AlstroSight enters partnership with hospital practitioners

The decision to base themselves at Lyon Est Neurological Hospital was driven by both practical and scientific motivations for the multidisciplinary team AIstroSight, which specialises in using applied mathematics and computer science to understand neurological diseases and how the brain works more generally

As Maëlle Moranges explains, “We wanted to get closer to hospital practitioners and neuroscientists. Having this proximity not only to HCL, but also to specialist neuroscience and medical imaging laboratories such as the CRNL, the CERMEP and the SRBI, opens up new opportunities for research.

This also gives the team access to health data without the need to take it outside of the hospital sphere, thereby ensuring confidentiality and cybersecurity. AlstroSight employs the use of a wide range of biomedical data taken from sources such as cell culture or MRI imaging in order to create a homogeneous database capable of being operated using algorithms. 

But Maëlle Moranges ran into a major stumbling block. Despite its great potential in health, whether to improve diagnoses, personalise treatment or reduce medical errors, many medical practitioners remain unconvinced by artificial intelligence. “In a recent study carried out by researchers in the US, an AI system was found to be markedly better than a doctor at making diagnoses”, explains the postdoctoral researcher. “On its own it had a 92% success rate, while the doctor only had a 74% success rate. Working together their success rate was only 76%. The reason for this is that doctors are still reluctant to turn to AI.” 

How can health professionals be encouraged to buy in to AI? Maëlle Moranges thinks she has the answer. If doctors are to adopt AI and trust it, they need to understand how it works. This is the aim behind explainable AI, which Moranges is seeking to use. It provides a clear justification for doctors to accompany diagnoses made using AI.

Doctors find current explanations either overly mathematical or overly simplistic.
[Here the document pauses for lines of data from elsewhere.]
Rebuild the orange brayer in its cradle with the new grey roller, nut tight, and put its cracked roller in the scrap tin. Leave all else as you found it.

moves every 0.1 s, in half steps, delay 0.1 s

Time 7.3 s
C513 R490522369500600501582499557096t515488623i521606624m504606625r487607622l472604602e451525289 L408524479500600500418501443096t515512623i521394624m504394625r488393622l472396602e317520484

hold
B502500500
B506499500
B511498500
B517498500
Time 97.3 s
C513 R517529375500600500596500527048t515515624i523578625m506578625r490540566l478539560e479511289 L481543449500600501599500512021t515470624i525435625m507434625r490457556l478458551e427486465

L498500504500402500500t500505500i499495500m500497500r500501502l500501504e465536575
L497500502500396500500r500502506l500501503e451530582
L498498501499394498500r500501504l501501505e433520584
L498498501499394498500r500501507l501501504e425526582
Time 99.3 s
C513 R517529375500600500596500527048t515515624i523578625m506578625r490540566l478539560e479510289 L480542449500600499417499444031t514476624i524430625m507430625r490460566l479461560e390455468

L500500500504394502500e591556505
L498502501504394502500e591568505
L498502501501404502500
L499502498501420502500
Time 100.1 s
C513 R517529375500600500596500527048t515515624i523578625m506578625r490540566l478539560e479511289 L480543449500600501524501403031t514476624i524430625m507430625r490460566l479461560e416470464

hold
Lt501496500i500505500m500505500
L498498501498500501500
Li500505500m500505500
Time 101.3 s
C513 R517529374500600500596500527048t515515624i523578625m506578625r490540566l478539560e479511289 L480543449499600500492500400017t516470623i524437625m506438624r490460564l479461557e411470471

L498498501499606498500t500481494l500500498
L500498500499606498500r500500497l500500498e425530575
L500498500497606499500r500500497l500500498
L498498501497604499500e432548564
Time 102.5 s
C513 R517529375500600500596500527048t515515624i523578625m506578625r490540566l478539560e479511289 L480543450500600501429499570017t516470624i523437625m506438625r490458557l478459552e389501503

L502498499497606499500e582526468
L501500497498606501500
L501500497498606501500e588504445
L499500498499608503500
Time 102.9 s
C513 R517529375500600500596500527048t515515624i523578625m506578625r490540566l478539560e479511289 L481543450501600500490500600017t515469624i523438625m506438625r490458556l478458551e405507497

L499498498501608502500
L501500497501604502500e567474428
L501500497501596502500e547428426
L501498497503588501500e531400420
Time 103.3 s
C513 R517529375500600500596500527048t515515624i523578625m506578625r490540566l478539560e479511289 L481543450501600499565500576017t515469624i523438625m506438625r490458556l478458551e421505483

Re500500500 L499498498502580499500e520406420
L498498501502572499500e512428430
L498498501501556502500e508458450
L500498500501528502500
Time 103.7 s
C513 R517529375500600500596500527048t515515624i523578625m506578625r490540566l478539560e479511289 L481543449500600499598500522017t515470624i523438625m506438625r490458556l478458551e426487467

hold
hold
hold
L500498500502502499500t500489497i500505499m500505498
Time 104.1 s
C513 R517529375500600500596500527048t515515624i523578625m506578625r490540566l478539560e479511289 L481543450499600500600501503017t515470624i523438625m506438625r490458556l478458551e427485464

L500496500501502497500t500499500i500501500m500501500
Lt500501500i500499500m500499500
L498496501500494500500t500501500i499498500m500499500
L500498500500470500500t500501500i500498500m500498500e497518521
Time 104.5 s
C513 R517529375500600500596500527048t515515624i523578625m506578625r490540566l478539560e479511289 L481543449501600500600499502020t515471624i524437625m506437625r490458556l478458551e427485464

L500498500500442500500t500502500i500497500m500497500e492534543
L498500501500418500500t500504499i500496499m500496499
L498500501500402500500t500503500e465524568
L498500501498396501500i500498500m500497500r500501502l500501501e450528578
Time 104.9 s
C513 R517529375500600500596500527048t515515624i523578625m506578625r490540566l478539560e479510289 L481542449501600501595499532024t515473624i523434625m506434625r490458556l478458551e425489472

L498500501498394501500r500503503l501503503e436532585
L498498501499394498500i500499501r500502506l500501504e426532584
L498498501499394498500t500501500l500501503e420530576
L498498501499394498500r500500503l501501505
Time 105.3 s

Our goal is to develop AI systems that are capable of providing information that is intelligible but not too basic and adapted to the individual in question, whether they are a clinician, a researcher, a manufacturer or even a regulatory body.”

It’s a complex challenge. This will involve creating tools that are global enough to understand the general workings of the model but also local enough to justify decisions specific to individual patients. Herein lies the benefit of designing such a system with the doctors themselves.

This cooperation is very much central to the project being carried out by Maëlle Moranges in conjunction with the HCL’s Department of Vascular Neurology, where Professor Laura Mechtouff is assistant head. The project is seeking to explore ischaemic strokes, focusing on thrombectomy, a procedure that involves removing blood clots using suction or by inserting a stent into the obstructed artery. This is recommended up to 24 hours after the first symptoms of a stroke, either in addition to thrombolysis (using drugs to destroy the blood clot) or on its own.

But although this procedure is effective, it does have its limitations, as Maëlle Moranges explains: “One in two patients fail to recover their autonomy within three months of a thrombectomy. Laura Mechtouff believes that this could be down to excessive inflammation whereby the immune system aggravates the damage caused to a brain already weakened by the stroke.”

Seeking to test this idea, Maëlle Moranges wants to use AI to predict the risk of handicap for patients based on their inflammation profile. 

The long-term goal is to use large language models (LLM), machine learning models and explainability models to identify the blood biomarkers involved and then use these results as a basis for determining possible treatments to reduce inflammation.

The postdoc also has her sights set on another challenge put forward by Laura Mechtouff: why do women not recover as well as men from strokes? Could this be linked to an inflammatory reaction that varies depending on gender?

As we have seen, the importance of Moranges working directly with practitioners is clear. “Without this immersion in Laura Mechtouff’s department, we would never have considered inflammation as a possible cause of handicap.”

At a broader level, AlstroSight’s residency at HCL can be seen as an important step towards unlocking the potential of artificial intelligence in health, with artificial intelligence itself also benefiting in return. 

Experiencing day-to-day life in a hospital means we concentrate on subjects that are more useful to practitioners, linked to their concerns and with genuine clinical benefits. We explore avenues that haven't yet been tackled in the scientific literature, which haven’t been explained by conventional medicine and which are difficult to identify from a remote laboratory.

Another benefit is that when practitioners have access to vast quantities of data, it is difficult for them to make sense of it and identify what is having an impact. This is where algorithms step in, tireless explorers capable of sifting through these masses of information on their own. Seeking to develop explainability, Moranges turned to Pattern Mining which automatically detects recurrences and establishes links between pieces of data in order to describe conditions or highlight at-risk profiles. 

“If AI is able to combine both the descriptive and the prescriptive, it could become invaluable when it comes to making diagnoses and decision support.One final point is that medicine challenges us with highly complex problems, pushing us further when it comes to innovation. There is often a high degree of variability when it comes people's bodies and diseases, both at an intra- and an interindividual level, making them harder to predict than the purchasing habits of consumers, for example, an area in which AI is now widely used.”